Just one of many displaced indigenous peoples in Colombia, the Nukak now face additional environmental, technological, cultural and biological pressures exerted by modern society. Far beyond the crossroads in their existence evidenced by young members of the tribe like Duki, dressed in a dark T-shirt and jeans and struggling for identity in this displacement camp, family members still wear traditional loincloths leaving a younger generation feeling disenfranchised and confused.

Duki makes his points and his voice is heard above the rest here in Aguabonita since he has mastered Spanish. His claims and wishes are far removed from those of his relatives nearby, who could be considered to represent a purity found only in a perfectly preserved ancient culture.

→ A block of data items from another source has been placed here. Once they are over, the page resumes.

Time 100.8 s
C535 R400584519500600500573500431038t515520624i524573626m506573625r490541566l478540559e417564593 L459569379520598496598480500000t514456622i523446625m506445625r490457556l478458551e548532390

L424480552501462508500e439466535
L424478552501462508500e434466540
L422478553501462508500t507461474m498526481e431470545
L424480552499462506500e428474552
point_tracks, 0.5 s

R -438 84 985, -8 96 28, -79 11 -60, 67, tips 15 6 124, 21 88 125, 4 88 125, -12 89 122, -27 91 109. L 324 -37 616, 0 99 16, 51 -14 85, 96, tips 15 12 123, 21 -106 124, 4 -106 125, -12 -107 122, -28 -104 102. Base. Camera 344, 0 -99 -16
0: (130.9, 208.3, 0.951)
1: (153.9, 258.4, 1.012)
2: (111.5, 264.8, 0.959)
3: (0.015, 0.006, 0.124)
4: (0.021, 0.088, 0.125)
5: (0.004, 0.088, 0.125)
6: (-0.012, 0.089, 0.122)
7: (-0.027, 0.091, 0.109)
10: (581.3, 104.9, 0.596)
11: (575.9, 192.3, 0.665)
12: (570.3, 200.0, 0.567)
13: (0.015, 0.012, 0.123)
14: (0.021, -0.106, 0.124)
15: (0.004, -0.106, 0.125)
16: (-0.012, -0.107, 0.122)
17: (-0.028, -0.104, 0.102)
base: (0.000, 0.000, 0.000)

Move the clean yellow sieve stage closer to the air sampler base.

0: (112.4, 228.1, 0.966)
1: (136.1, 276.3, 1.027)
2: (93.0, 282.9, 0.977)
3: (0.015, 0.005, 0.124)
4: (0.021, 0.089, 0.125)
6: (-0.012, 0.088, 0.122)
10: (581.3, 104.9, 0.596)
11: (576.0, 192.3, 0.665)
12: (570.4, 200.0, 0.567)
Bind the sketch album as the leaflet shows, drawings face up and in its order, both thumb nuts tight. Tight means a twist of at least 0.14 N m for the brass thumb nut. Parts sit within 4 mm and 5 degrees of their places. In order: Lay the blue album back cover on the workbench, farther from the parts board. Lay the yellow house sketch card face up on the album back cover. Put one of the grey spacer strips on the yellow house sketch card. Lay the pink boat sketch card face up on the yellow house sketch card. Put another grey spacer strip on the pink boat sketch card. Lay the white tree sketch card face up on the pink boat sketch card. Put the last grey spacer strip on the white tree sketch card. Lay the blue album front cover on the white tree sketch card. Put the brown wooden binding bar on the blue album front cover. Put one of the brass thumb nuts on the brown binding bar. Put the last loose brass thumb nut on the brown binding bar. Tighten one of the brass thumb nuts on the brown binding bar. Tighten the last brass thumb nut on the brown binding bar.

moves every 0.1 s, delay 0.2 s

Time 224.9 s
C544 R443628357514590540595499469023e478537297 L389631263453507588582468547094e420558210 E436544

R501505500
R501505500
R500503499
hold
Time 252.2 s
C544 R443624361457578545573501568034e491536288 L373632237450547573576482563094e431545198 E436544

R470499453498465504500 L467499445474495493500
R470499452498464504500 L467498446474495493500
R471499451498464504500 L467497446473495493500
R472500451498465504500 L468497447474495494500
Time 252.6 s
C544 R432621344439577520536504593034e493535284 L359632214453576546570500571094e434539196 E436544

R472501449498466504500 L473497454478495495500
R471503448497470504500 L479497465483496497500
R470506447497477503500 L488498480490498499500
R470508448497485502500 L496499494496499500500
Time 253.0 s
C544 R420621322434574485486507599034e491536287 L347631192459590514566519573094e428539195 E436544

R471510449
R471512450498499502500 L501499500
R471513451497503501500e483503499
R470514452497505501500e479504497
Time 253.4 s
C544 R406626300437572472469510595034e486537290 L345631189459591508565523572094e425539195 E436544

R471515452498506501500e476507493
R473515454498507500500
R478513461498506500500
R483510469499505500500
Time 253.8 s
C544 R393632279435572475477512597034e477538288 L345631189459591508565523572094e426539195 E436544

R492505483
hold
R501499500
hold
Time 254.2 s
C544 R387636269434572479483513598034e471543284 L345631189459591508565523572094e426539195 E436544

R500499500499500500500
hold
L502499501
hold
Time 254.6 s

It is estimated that during the decade from 1988 to 1998, the Nukak Maku population was reduced by a staggering 65 percent, from numbers close to two thousand. While in recent years, the plight of the Nukak has made headlines due to the Guaviare displacement, this community has managed to survive despite suffering for centuries at the hands of western civilization.

The first documented intrusions by Europeans in the region can be traced back to when Spanish and Portuguese traders pushed deeper into the jungles of the upper Orinoco on slave missions in the 18th Century and displacing many indigenous tribes. In the 20th century – in particular during World War II  – with the increase in demand for rubber, there were further forays onto Nukak land. During the early 1980s the coca bonanza began and brought with it a spontaneous, disordered, violent wave of colonization. Following the wealth and importance of the Guaviare as a significant trade passage for the transportation of cocaine, the FARC guerrillas upped their presence in the zone.